Правда, Тони считает, что никто ему не поможет, как я. Но чем? Будущее без Лавинии для него сейчас одна черная дыра. Что я ему скажу? Что они снова увидятся будущим летом? Или еще какую-нибудь глупость в том же роде? Молчание лунной блондинки непробиваемо. Могла бы хоть открытку послать или позвонить. Но этой девице чужды милосердные порывы. Для нее Маттео уже скрылся за горизонтом, а может, никогда и не появлялся. На миг вспышка страсти прочертила молнией летнее небо, и все, полная темнота. А для него она — царица ночи, свет дня, Изида и Озирис одновременно. Вот он и молится на свою далекую богиню. Ну да ничего, он еще молод, если я знаю своего сына, по крайней мере ту часть, что он унаследовал от меня, то Маттео попытается победить отчаяние работой. Горячий, увлекающийся, он тем не менее довольно упрям и не изменит поставленной цели. Кто знает, сколько еще Лавиний встретятся ему на пути и озарят его ночи! А пока спасения от любовной болезни он будет искать в честолюбивых устремлениях… Так по крайней мере мне кажется. Но Тони хочет удостовериться. Ну и пусть, я молчу, считая, что нет вернее избитой истины: время — лучший лекарь, ни от чего не надо отказываться, ни от плохого, ни от хорошего. Не надо торопить события, даже в воображении. Если он будет страдать, не роняя своего достоинства какими-то отчаянными поступками, которые всегда банальны, то и не заметит, как завихрение пройдет. Поэзия — первая его союзница. Правда, легко увязнуть в ловушке слов, закопаться в себе, отдать жизнь за слова — такое уже было. Нелепо и старомодно! Надеюсь, Маттео достаточно разбирается в лингвистике и психоанализе, чтобы не впасть в риторическую метафизику. Надеюсь, он ловит жизнь, а не только свое представление о ней, которое пытается перенести на бумагу.

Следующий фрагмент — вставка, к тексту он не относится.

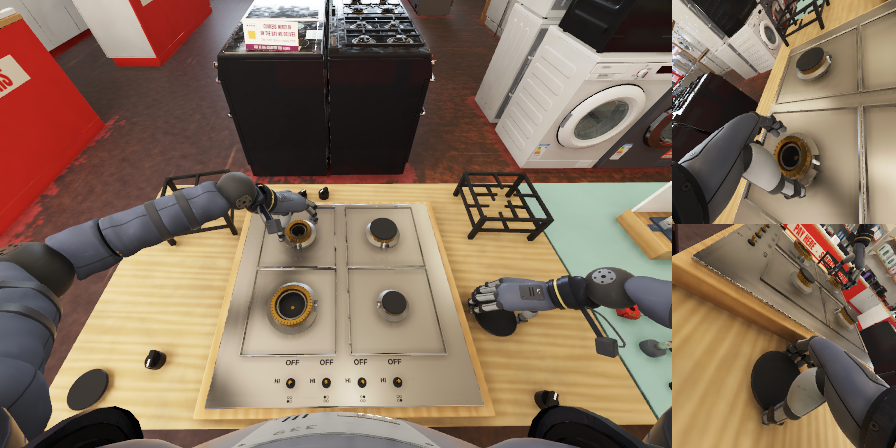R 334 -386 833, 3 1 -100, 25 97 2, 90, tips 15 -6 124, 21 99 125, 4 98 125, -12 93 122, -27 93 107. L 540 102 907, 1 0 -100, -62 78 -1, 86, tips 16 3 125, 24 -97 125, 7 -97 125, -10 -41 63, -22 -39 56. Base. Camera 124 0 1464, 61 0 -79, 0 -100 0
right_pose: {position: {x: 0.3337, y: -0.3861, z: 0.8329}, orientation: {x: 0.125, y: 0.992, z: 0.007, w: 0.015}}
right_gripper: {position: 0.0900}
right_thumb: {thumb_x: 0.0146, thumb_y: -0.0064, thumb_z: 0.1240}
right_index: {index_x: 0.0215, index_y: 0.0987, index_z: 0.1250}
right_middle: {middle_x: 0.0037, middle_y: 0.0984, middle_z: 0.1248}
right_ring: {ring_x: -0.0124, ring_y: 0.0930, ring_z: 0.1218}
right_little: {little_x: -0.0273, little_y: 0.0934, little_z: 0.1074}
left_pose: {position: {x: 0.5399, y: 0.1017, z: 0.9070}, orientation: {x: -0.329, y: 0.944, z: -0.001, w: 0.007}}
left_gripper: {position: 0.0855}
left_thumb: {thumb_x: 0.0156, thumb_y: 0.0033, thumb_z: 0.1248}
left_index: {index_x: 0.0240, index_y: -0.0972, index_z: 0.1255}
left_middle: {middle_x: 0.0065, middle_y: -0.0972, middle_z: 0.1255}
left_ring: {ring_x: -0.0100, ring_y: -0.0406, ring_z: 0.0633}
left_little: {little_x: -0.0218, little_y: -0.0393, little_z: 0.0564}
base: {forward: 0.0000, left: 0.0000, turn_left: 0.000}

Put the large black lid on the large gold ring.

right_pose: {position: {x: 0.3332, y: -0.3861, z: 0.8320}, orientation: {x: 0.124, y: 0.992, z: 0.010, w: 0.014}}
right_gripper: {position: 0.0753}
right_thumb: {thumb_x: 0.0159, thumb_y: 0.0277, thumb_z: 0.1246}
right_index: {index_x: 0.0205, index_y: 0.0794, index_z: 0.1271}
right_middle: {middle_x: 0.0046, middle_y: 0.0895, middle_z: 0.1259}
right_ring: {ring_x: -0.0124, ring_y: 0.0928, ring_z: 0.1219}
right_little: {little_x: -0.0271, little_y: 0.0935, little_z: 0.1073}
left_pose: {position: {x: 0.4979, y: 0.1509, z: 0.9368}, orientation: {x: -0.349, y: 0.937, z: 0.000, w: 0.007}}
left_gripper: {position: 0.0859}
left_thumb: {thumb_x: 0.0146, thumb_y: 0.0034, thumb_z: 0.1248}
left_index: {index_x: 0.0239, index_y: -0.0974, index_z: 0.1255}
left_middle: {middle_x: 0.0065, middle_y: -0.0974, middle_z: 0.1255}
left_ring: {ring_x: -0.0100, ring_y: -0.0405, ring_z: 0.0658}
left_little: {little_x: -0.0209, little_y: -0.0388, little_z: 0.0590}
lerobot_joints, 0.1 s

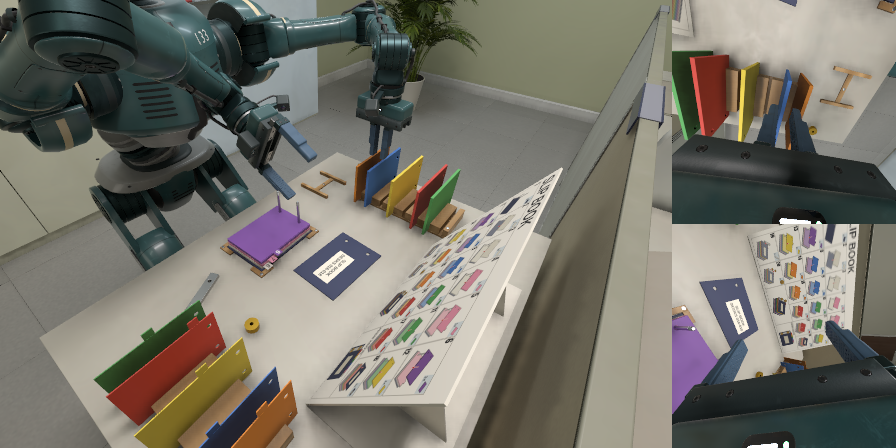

Маттео, Лавиния, Тони, Энрико — сколько образов вместило полотно, на котором я хотел написать одну Тоску!
Я уже несколько дней не видел ее, и фантазия что-то плохо работает. Пишу, но в голове туман. Хорошо это или плохо? Кто-то сказал: мы богаты лишь тогда, когда ничего не имеем. И все же нужна ого-го какая интуиция, чтобы почувствовать, как она там, чем занимается, как протекает жизнь без нас… А мы не можем прийти ей на помощь, тут самому себе не знаешь как помочь. На всякий случай позвонил. Сначала ответила хриплым усталым голосом, но, услышав мое имя, оживилась. Нас прервали, и, когда я вновь набрал номер, Тоска уже старалась выглядеть наилучшим образом: предельно вежлива, в прекрасном, даже чуть-чуть шутливом настроении. Рассказала о кошках — немного искусственно, словно сообщая прогноз погоды. Мне это не нужно. Больше звонить не буду. Пусть Тони разговаривает, ей-то она все скажет.